`polars.SQLContext` like feature for `node-polars `
Closed this issue · 0 comments
I propose adding a feature to the node-polars library that mirrors the functionality of the SQLContext in the polars Python client. This feature would allow users to execute SQL queries against registered DataFrame data within Node.js, providing a more familiar and versatile way to manipulate and query data.
Motivation:
Introducing an SQLContext-like feature to node-polars would offer users a familiar interface for querying and manipulating DataFrame data using SQL syntax.
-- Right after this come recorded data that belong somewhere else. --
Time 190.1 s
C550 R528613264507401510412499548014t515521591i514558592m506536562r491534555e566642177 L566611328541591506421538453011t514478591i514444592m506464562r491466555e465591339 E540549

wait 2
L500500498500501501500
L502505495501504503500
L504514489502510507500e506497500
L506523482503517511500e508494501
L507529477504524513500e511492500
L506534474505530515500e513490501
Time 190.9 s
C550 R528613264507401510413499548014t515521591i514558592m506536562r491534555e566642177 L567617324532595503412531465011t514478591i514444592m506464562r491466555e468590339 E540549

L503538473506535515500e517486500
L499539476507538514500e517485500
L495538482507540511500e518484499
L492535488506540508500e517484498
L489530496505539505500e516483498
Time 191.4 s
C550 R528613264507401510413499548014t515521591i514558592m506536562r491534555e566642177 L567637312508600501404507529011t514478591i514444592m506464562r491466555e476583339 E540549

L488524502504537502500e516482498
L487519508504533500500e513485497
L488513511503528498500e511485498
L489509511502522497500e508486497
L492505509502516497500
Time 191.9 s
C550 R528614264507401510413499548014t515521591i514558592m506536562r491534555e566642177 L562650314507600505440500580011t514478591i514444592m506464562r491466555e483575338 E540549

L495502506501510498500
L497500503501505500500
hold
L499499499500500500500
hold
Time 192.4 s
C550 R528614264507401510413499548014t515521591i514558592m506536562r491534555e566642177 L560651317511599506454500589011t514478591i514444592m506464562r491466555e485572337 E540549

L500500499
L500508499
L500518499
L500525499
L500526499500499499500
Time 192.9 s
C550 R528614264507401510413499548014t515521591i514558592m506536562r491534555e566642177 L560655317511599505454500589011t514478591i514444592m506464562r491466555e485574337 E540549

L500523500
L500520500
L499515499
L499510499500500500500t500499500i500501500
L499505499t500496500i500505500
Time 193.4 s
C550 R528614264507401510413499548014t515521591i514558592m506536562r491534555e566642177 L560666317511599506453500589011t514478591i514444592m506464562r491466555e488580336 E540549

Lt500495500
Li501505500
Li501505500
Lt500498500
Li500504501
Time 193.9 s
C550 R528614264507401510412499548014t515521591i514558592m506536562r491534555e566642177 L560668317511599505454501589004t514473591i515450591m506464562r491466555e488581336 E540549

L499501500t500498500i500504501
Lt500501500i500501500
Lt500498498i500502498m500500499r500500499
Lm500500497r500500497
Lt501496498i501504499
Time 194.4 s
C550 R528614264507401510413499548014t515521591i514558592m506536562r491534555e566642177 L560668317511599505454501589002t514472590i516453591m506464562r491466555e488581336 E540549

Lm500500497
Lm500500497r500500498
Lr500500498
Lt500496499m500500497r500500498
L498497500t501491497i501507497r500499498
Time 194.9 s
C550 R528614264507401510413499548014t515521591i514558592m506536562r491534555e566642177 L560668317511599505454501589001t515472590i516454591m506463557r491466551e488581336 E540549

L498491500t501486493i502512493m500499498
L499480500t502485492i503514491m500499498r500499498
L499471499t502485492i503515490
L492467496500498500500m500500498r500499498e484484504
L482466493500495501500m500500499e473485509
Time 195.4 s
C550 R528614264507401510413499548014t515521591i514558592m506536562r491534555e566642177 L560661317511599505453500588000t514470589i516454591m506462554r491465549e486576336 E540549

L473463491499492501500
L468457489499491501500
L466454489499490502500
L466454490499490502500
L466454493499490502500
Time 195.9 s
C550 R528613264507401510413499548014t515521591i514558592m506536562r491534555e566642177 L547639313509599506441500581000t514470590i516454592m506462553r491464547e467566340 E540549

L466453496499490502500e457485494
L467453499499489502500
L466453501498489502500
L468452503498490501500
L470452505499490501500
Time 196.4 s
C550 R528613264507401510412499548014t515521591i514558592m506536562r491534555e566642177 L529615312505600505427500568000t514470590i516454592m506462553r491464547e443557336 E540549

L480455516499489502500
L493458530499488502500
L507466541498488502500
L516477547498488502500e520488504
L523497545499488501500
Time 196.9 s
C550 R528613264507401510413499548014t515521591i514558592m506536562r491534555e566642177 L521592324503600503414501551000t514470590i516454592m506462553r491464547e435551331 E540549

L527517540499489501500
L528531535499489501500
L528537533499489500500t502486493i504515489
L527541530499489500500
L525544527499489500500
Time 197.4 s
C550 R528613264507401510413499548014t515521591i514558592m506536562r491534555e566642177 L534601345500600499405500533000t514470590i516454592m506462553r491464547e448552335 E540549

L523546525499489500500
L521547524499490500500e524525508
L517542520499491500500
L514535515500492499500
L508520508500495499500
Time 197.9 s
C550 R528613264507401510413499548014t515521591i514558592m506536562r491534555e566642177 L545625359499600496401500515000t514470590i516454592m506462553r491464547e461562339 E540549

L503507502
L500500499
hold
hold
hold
This would improve usability and reduce the learning curve for users transitioning from other data manipulation libraries that support SQL-like querying. Additionally, it would enhance the versatility of node-polars by providing an alternative data querying method alongside the existing DataFrame API.
Example Usage:
const { DataFrame, SQLContext } = require('node-polars');
const df = new DataFrame({
title: ["The Godfather", "The Dark Knight", "Schindler's List", "Pulp Fiction", "The Shawshank Redemption"],
release_year: [1972, 2008, 1993, 1994, 1994],
budget: [6000000, 185000000, 22000000, 8000000, 25000000],
gross: [134821952, 533316061, 96067179, 107930000, 28341469],
imdb_score: [9.2, 9.0, 8.9, 8.9, 9.3]
});
const ctx = new SQLContext({ films: df });
// Execute a SQL query against the registered frame data
const result = ctx.execute(`
SELECT title, release_year, imdb_score
FROM films
WHERE release_year > 1990
ORDER BY imdb_score DESC
`, { eager: true });
console.log(result);
>>> shape: (4, 3)
┌──────────────────────────┬──────────────┬────────────┐
│ title ┆ release_year ┆ imdb_score │
│ --- ┆ --- ┆ --- │
│ str ┆ i64 ┆ f64 │
╞══════════════════════════╪══════════════╪════════════╡
│ The Shawshank Redemption ┆ 1994 ┆ 9.3 │
│ The Dark Knight ┆ 2008 ┆ 9.0 │
│ Schindler's List ┆ 1993 ┆ 8.9 │
│ Pulp Fiction ┆ 1994 ┆ 8.9 │
└──────────────────────────┴──────────────┴────────────┘
In this example, we create a DataFrame df with movie data and register it with an SQLContext ctx. We then execute an SQL query against the registered DataFrame, filtering movies released after 1990 and ordering them by IMDb score in descending order. The result is stored in result, and its shape is logged to the console.